As shown in FIG. 4, the engagement nut 7a protrudes into a small gap formed between the wheel 7 and the bolt 3e. This gap is located at the same position as the support shaft 3a when viewed from the front. The flat plate portion 31 of the lock lever 30 rotates in a vertical plane passing through this gap, and the first engaging portion 37 engages with the engaging nut 7a. Due to this engagement, the lock lever 30 prevents the wheel 7 from rotating, and the rotation is locked. Note that since the engagement nut 7a ends within the gap, the engagement nut 7a will not interfere with the lower frame 3 as the wheel 7 rotates.

Next, the configuration related to the stacking lock will be explained. As shown in FIG. 3, the lower frame 3 is located directly above the upper frame 4 with the front and rear axles 17 resting on the upper frame 4 of the lower washing machine 1. As described above, the lateral spacing between the lower frames 3, 3 and the lateral spacing between the upper frames 4, 4 are equal. Further, the wheels 7 protrude outward from the lower frame 3. Therefore, the upper washing machines 1 can be stacked so that the pair of left and right wheels 7 are located outside the pair of left and right lower frames 3. This rough alignment positions the lower frame 3 directly above the upper frame 4.

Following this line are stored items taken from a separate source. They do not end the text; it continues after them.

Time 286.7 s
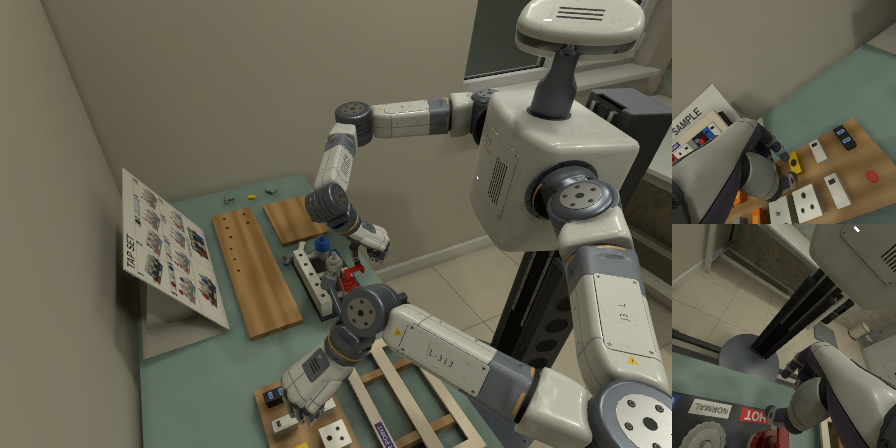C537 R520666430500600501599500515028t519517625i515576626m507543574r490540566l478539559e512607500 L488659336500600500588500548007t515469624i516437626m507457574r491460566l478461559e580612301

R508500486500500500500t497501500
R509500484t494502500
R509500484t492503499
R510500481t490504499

As shown in FIGS. 3 and 4, stacked engagement pins 4a are provided on the outer surface of the upper frame 4. The stacked engagement pin 4a is provided on an extension of the bolt 4e (coaxially with the bolt 4e) passing through the upper frame 4 in the left-right direction. As shown in FIG. 4, the stacked engagement pins 4a slightly protrude from the outer surface of the upper frame 4. The stacked engagement pin 4a is also located at the same position as the support shaft 3a when viewed from the front.

On the other hand, as shown in FIG. 5(a), at the front end (second end; left end shown in FIG. 5(a)) of the flat plate part 31, the upper washing machines 1 are stacked. A second engaging portion 38, which is a recessed portion that engages with the engaging pin 4a, is formed. More specifically, as shown in FIG. 8(b), with the support shaft 3a located at the rear end of the elongated hole 40, the second engagement pin 4a of the lower washing machine 1 is engaged. portion 38 can be engaged. The second engaging portion 38 has a size that can accommodate the stacked engagement pin 4a, and the stacked engagement pin 4a enters into the second engagement portion 38 (see FIG. 8(b)). . Note that the diameter of the stacked engagement pin 4a and the diameter of the engagement nut 7a may be substantially the same, or these diameters may be different.

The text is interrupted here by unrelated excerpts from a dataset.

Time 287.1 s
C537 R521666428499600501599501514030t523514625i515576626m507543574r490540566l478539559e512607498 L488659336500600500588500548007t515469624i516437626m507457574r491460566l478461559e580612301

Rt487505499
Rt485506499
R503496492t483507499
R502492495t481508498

The flat plate portion 31 of the lock lever 30 rotates in the above-described vertical plane, and the second engaging portion 38 engages with the stacked engaging pin 4a. By this engagement, the lock lever 30 of the upper washer 1 is connected to the upper frame 4 of the lower washer 1, and the stacking is locked.

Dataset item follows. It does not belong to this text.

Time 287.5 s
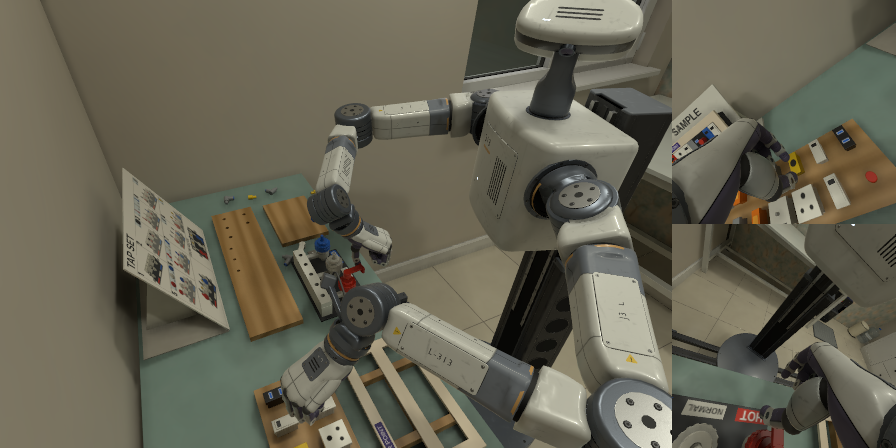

As shown in FIG. 5(a), a first engaging portion 37 and a second engaging portion 38 are arranged on both sides of the elongated hole 40 in the longitudinal direction of the lock lever 30. In other words, as shown in FIGS. 6 and 8, no matter where the support shaft 3a is located in the lever position control section 32, the first engagement section 37 in the longitudinal direction of the lock lever 30 The support shaft 3a is arranged between the second engaging portion 38 and the second engaging portion 38. As shown in FIG. 6(b), when the rotation of the wheel 7 is locked by the first engagement portion 37, the lock lever 30 rotates clockwise when viewed from the left side, and the engagement nut The first engaging portion 37 fits into the portion 7a from above. That is, the rear part of the flat plate part 31 falls downward (in the direction of gravity), and the first engaging part 37 engages with the engaging nut 7a. On the other hand, as shown in FIG. 8(b), when the stacking is locked by the second engaging portion 38, the lock lever 30 rotates counterclockwise when viewed from the left side, and the stacking is locked. The second engaging portion 38 fits into the engaging pin 4a from above. That is, the front part of the flat plate part 31 falls downward (in the direction of gravity), and the second engaging part 38 engages with the stacked engaging pin 4a. In this way, the rotation direction of the lock lever 30 when locking rotation and when locking stacking is determined based on the positional relationship between the support shaft 3a, which is the rotation center axis, and the first engaging part 37 and the second engaging part 38. is reversed.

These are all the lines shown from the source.